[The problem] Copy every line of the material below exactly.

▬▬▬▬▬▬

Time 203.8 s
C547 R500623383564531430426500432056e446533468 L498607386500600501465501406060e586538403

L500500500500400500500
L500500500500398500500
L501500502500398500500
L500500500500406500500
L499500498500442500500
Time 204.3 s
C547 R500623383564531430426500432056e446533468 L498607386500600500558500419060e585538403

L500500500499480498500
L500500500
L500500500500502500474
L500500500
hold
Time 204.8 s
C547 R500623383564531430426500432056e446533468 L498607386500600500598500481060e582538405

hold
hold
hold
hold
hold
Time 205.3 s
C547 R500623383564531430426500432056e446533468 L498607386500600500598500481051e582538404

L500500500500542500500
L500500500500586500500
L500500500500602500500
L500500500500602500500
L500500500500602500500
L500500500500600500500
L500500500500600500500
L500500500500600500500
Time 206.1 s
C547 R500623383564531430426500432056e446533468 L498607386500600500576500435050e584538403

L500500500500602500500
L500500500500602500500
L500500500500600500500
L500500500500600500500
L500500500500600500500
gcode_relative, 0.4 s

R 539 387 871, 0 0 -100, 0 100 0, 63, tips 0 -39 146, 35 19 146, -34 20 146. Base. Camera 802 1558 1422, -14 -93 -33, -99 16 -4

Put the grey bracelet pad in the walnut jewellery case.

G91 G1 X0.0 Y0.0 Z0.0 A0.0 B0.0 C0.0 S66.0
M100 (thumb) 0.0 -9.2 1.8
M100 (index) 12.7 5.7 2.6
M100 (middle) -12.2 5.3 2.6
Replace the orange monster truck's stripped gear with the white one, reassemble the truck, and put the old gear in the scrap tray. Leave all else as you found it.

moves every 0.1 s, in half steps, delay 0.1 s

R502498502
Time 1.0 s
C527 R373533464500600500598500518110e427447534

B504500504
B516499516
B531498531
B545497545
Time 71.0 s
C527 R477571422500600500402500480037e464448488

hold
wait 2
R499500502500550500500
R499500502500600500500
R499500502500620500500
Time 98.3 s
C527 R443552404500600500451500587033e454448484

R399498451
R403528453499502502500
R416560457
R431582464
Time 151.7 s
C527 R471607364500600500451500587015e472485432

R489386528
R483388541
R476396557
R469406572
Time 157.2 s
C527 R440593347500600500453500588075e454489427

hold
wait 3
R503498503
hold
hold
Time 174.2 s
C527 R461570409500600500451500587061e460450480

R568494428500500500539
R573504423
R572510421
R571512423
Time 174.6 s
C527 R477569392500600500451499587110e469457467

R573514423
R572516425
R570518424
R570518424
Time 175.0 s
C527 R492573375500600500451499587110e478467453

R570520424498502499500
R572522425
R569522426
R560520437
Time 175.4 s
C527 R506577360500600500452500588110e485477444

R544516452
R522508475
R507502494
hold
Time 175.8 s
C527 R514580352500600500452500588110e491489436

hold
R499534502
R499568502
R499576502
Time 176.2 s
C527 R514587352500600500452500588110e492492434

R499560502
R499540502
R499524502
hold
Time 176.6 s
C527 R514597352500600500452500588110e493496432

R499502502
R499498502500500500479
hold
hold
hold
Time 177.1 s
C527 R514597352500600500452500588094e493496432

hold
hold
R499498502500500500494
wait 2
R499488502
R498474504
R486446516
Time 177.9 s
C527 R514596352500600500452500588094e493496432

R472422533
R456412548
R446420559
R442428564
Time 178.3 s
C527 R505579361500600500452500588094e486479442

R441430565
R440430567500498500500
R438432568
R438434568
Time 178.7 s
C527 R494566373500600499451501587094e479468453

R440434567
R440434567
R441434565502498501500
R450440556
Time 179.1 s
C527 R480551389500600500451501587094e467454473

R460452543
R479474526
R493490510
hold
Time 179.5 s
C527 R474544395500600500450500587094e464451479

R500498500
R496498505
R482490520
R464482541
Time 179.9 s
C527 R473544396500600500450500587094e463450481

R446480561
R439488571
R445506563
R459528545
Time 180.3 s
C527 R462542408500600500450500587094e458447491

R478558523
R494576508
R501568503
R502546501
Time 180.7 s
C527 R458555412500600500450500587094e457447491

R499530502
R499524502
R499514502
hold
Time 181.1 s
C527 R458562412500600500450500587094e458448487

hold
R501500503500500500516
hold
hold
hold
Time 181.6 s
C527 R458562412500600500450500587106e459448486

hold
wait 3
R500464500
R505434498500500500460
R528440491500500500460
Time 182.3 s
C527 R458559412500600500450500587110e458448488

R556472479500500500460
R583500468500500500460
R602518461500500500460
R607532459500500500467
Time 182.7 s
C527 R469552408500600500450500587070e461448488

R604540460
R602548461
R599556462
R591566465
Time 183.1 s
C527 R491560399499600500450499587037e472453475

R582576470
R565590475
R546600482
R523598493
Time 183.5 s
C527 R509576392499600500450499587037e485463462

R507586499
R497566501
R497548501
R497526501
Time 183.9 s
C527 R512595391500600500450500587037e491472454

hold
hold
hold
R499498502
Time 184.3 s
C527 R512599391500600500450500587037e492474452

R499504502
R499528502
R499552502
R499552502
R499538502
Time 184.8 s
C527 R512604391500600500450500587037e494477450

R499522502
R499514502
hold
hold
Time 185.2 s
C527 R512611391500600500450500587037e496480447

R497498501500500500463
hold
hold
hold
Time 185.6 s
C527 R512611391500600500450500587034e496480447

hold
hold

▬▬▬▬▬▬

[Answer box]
Time 203.8 s
C547 R500623383564531430426500432056e446533468 L498607386500600501465501406060e586538403

L500500500500400500500
L500500500500398500500
L501500502500398500500
L500500500500406500500
L499500498500442500500
Time 204.3 s
C547 R500623383564531430426500432056e446533468 L498607386500600500558500419060e585538403

L500500500499480498500
L500500500
L500500500500502500474
L500500500
hold
Time 204.8 s
C547 R500623383564531430426500432056e446533468 L498607386500600500598500481060e582538405

hold
hold
hold
hold
hold
Time 205.3 s
C547 R500623383564531430426500432056e446533468 L498607386500600500598500481051e582538404

L500500500500542500500
L500500500500586500500
L500500500500602500500
L500500500500602500500
L500500500500602500500
L500500500500600500500
L500500500500600500500
L500500500500600500500
Time 206.1 s
C547 R500623383564531430426500432056e446533468 L498607386500600500576500435050e584538403

L500500500500602500500
L500500500500602500500
L500500500500600500500
L500500500500600500500
L500500500500600500500
gcode_relative, 0.4 s

R 539 387 871, 0 0 -100, 0 100 0, 63, tips 0 -39 146, 35 19 146, -34 20 146. Base. Camera 802 1558 1422, -14 -93 -33, -99 16 -4

Put the grey bracelet pad in the walnut jewellery case.

G91 G1 X0.0 Y0.0 Z0.0 A0.0 B0.0 C0.0 S66.0
M100 (thumb) 0.0 -9.2 1.8
M100 (index) 12.7 5.7 2.6
M100 (middle) -12.2 5.3 2.6
Replace the orange monster truck's stripped gear with the white one, reassemble the truck, and put the old gear in the scrap tray. Leave all else as you found it.

moves every 0.1 s, in half steps, delay 0.1 s

R502498502
Time 1.0 s
C527 R373533464500600500598500518110e427447534

B504500504
B516499516
B531498531
B545497545
Time 71.0 s
C527 R477571422500600500402500480037e464448488

hold
wait 2
R499500502500550500500
R499500502500600500500
R499500502500620500500
Time 98.3 s
C527 R443552404500600500451500587033e454448484

R399498451
R403528453499502502500
R416560457
R431582464
Time 151.7 s
C527 R471607364500600500451500587015e472485432

R489386528
R483388541
R476396557
R469406572
Time 157.2 s
C527 R440593347500600500453500588075e454489427

hold
wait 3
R503498503
hold
hold
Time 174.2 s
C527 R461570409500600500451500587061e460450480

R568494428500500500539
R573504423
R572510421
R571512423
Time 174.6 s
C527 R477569392500600500451499587110e469457467

R573514423
R572516425
R570518424
R570518424
Time 175.0 s
C527 R492573375500600500451499587110e478467453

R570520424498502499500
R572522425
R569522426
R560520437
Time 175.4 s
C527 R506577360500600500452500588110e485477444

R544516452
R522508475
R507502494
hold
Time 175.8 s
C527 R514580352500600500452500588110e491489436

hold
R499534502
R499568502
R499576502
Time 176.2 s
C527 R514587352500600500452500588110e492492434

R499560502
R499540502
R499524502
hold
Time 176.6 s
C527 R514597352500600500452500588110e493496432

R499502502
R499498502500500500479
hold
hold
hold
Time 177.1 s
C527 R514597352500600500452500588094e493496432

hold
hold
R499498502500500500494
wait 2
R499488502
R498474504
R486446516
Time 177.9 s
C527 R514596352500600500452500588094e493496432

R472422533
R456412548
R446420559
R442428564
Time 178.3 s
C527 R505579361500600500452500588094e486479442

R441430565
R440430567500498500500
R438432568
R438434568
Time 178.7 s
C527 R494566373500600499451501587094e479468453

R440434567
R440434567
R441434565502498501500
R450440556
Time 179.1 s
C527 R480551389500600500451501587094e467454473

R460452543
R479474526
R493490510
hold
Time 179.5 s
C527 R474544395500600500450500587094e464451479

R500498500
R496498505
R482490520
R464482541
Time 179.9 s
C527 R473544396500600500450500587094e463450481

R446480561
R439488571
R445506563
R459528545
Time 180.3 s
C527 R462542408500600500450500587094e458447491

R478558523
R494576508
R501568503
R502546501
Time 180.7 s
C527 R458555412500600500450500587094e457447491

R499530502
R499524502
R499514502
hold
Time 181.1 s
C527 R458562412500600500450500587094e458448487

hold
R501500503500500500516
hold
hold
hold
Time 181.6 s
C527 R458562412500600500450500587106e459448486

hold
wait 3
R500464500
R505434498500500500460
R528440491500500500460
Time 182.3 s
C527 R458559412500600500450500587110e458448488

R556472479500500500460
R583500468500500500460
R602518461500500500460
R607532459500500500467
Time 182.7 s
C527 R469552408500600500450500587070e461448488

R604540460
R602548461
R599556462
R591566465
Time 183.1 s
C527 R491560399499600500450499587037e472453475

R582576470
R565590475
R546600482
R523598493
Time 183.5 s
C527 R509576392499600500450499587037e485463462

R507586499
R497566501
R497548501
R497526501
Time 183.9 s
C527 R512595391500600500450500587037e491472454

hold
hold
hold
R499498502
Time 184.3 s
C527 R512599391500600500450500587037e492474452

R499504502
R499528502
R499552502
R499552502
R499538502
Time 184.8 s
C527 R512604391500600500450500587037e494477450

R499522502
R499514502
hold
hold
Time 185.2 s
C527 R512611391500600500450500587037e496480447

R497498501500500500463
hold
hold
hold
Time 185.6 s
C527 R512611391500600500450500587034e496480447

hold
hold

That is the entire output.